The default schemes have a few undesirable issues, like perpendicular reading on the y-axis, that have been fixed in the Economist-like scheme. That scheme also wins a few more points on its discrete color selection, which is hard-coded in Stata’s color styles:

sysuse lifeexp, clear
gr drop _all

local l "s2color s2mono s1color s1mono sj economist"

gen x = lexp^3
xtile q = x, nq(10)

foreach s of local l {
    gr bar x, over(q) asyvars legend(row(1)) ti(`s') scheme(`s') name(`s', replace)
}

gr combine `l', row(2) name(bars)
gr export bars.png, replace

The issue finally gets to become a real problem when it makes a common visualization of survey data, which is generally full of lowly-dimensional ordinal data like 4-point scales, more difficult than it should ever be:

sysuse lifeexp, clear
gr drop _all

local l "s2color s2mono s1color s1mono sj economist"

gen x = lexp^3
xtile q = x, nq(10)

qui tab region, gen(r_)

local l "s2color s2mono s1color s1mono sj economist"

foreach s of local l {
    gr bar r_*, over(q, sort(1)) stack percent ///
    legend(row(1)) ti(`s') scheme(`s') name(`s', replace)
}

gr combine `l', row(2) name(stacks)
gr export stacks.png, replace

My own take consists in a scheme, burd, that uses some toned-down colors from ColorBrewer and offers a range of diverging scales colored from blue to red tints. The scheme was tested on the common types of plots below, and there are more demo plots at its wiki page.

set scheme burd, perm

sysuse lifeexp, clear
gr drop _all

sc lexp safewater, name(dots)

gen x = lexp^3
xtile q = x, nq(10)

gr bar x, over(q) asyvars legend(row(1)) name(bars)

qui tab region, gen(r_)

gr bar r_*, over(q, sort(1)) stack percent ///
    legend(row(1)) scheme(burd3) name(stacks) 

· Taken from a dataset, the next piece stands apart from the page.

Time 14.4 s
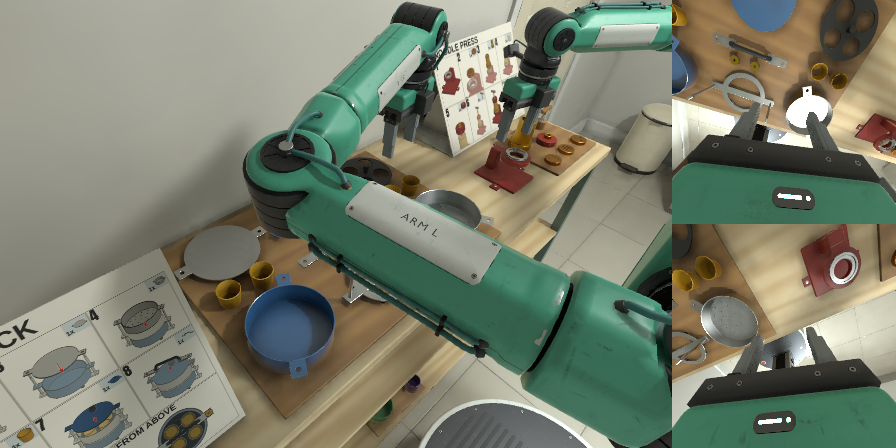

hist lexp, normal name(hist)
tw sc lexp safewater || lfit lexp safewater, name(lfit)
gr mat lexp safewater popgrowth, name(mat)

gr combine dots bars stacks hist lfit mat, row(2)
gr export burd.png, replace

The scheme uses the default ‘sharper’ graph settings used in Edwin Leuven’s own schemes, which are based on Svend Juul’s lean schemes and on ColorBrewer selections of discrete colors. Another implementation of ColorBrewer is in Maurizio Pisati’s spmap package, and yet another take on Stata graphs is Ulrich Atz’s scheme_tufte package, which mimicks Tufte-like plots.

Ideally, it should be possible to go much further with Stata graphs, and some users are already doing it: Stata News reported no so long ago about the work that was done at the Oxford Internet Institute to produce elegant survey plots from Stata. It should also be mentioned that recent versions of Stata offer more graph features, like margin plots, so future graphic improvement can be hoped for.